The main yard is 295mm long and made from a 8mm dowel. The central section of 76mm is octagonal in shape. The yard is then tapered down to 3.5mm over the remaining 105.5mm per side. For simplicity I plan to taper only the last 100mm per side, i.e. 8mm down to 6.9mm for the first 25mm then from 6.9mm down to 5.8mm over the next 25mm, down to 4.7 over the next 25mm and finally down to 3.5mm over the final 25mm.
Up and till now I have been using my proxxon mini lathe with 80 to 120 grit sandpaper to add the tapers. This does produce the desired results but can be quite time consuming, especially when tapering a 8mm dowel down to 3.5mm. I have been contemplating buying some proper wood turning tools for some time as I believe I can achieve much better results and should also speed the process up somewhat.

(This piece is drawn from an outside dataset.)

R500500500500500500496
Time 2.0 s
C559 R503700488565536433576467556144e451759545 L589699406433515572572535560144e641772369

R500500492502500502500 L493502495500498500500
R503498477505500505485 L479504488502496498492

As I have £75 of unused Amazon vouchers I decided to bit the bullet so today I purchased a set of proxxon tools for turning (27023). The set comprises a 3mm spindle gouge, 6.5mm square and round end scrapers, 6.5mm skew chisel and a parting tool with a blade with of 2.3mm. These are being shipped to the UK from mainland Europe so will take a few days to arrive. I will use these tools to shape the remaining yards for the Sphinx. I do have some spare material available to experiment with the tools before I start work on the tapering the actual yards.
While I wait for the delivery I have been pondering what I can do. There are a couple of techniques I wish to get better, such as securing a free thread end to a belaying pin. Currently I have 6 free ends which require belaying which I would like to get done ASAP. I plan to construct a test bitt rack complete with some belaying pins and I can then spend some time trying to perfect the method before I belay the free thread ends on the Sphinx.
With my previous builds with crows feet I have never been able to get the final knot tight under the platform and have resorted to using ca gel to hold the thread in place. As I have some spare platforms left over from my aborted V1 build I will try work out a method to pull the final knot tight. I am not sure if there is a special knot I need other than a standard half hitch.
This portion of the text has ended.